尽管西方各国在建设”福利国家“的过程中解决了一些旧的社会问题,但也产生了一些新的社会矛盾和问题。于是,新旧矛盾纠缠在一起,终于激发了60年代末西方社会的政治动荡,各国先后出现了反战运动、民权运动、新左派运动和对政府的各种其他抗议活动。紧接着到70年代初,又爆发了第二次世界大战以后最严重的经济危机。这场危机遍及西方资本主义世界。危机使通货膨胀加剧、经济状况恶化、社会问题迭出、阶级矛盾激化,这一切都宣告了新自由主义治国纲领的失败。

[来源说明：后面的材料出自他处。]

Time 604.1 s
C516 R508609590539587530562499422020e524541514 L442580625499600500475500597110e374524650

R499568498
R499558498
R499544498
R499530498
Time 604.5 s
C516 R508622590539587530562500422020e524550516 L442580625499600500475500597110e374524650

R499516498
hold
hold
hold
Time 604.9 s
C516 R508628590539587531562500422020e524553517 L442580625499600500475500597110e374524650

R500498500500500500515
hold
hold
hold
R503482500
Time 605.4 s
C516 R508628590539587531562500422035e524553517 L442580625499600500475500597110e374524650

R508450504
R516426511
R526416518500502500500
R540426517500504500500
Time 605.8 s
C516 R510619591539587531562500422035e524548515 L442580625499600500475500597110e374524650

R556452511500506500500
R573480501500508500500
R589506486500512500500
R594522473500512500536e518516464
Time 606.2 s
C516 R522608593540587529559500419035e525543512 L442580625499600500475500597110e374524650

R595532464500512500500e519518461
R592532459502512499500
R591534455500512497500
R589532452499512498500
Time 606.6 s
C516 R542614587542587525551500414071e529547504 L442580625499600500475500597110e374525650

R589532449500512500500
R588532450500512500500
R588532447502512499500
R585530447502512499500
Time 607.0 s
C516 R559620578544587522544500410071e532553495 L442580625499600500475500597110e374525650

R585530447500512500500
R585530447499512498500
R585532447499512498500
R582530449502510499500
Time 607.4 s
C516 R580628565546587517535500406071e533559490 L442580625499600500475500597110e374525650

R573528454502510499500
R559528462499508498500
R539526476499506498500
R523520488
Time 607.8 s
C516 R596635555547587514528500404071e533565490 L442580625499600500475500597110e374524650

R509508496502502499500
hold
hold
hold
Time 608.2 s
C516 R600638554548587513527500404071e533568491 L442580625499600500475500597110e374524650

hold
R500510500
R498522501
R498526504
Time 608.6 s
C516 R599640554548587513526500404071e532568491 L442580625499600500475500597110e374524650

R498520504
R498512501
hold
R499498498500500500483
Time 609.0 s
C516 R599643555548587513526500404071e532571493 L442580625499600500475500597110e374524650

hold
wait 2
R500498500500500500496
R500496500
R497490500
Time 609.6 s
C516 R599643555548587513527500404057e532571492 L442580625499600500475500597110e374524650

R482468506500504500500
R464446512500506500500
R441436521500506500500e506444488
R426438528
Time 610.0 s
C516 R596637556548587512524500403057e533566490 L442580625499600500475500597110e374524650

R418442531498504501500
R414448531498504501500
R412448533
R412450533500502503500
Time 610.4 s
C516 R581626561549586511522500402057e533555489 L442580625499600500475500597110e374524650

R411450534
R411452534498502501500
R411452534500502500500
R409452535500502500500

严峻的现实引起人们对西方现有的政治制度、”福利国家“政策及新自由主义理论的怀疑。对新自由主义的信条、原则和政策的责难与非议纷至沓来,新自由主义开始丧失威信。一些自由派转而批判新自由主义理念和政策,形成所谓”新保守主义“思想流派,而原先就以坚持古典自由主义传统而著名的保守自由主义这时声誉鹊起,其代表人物纷纷获得诺贝尔经济学奖。70年代以后,经济学中”新自由主义“的队伍进一步壮大,出现了以拉弗尔(A.B.Laffer)为代表的供给学派,以布坎南 为代表的公共选择学派、以科斯和诺斯为代表的新制度经济学等。
其中,供给学派的主张主要是:降低税率以刺激投资,减少政府干预以保障经营自由,削减福利以减少政府开支,实行限制性货币政策以遏制通货膨胀,最终是促进供给和保障经济发展。这些主张曾经是里根政府经济政策的理论基础。
经济学中”新自由主义“各流派对福利政策和国家干预的批判,大大提高了保守自由主义的声誉,并推动了20世纪80年代保守主义在政治舞台上的崛起。
除了经济学领域外,保守自由主义在哲学、政治学等领域也有自己的代表。在哲学领域比较著名的有伯林、奥克肖特、诺齐克 等,在政治学领域有雷蒙·阿隆(Raymond Aron)、萨托利 等。他们分别从哲学和政治学的角度对新自由主义的理论和实践进了批评,并对古典自由主义的基本原则进行了新的阐释。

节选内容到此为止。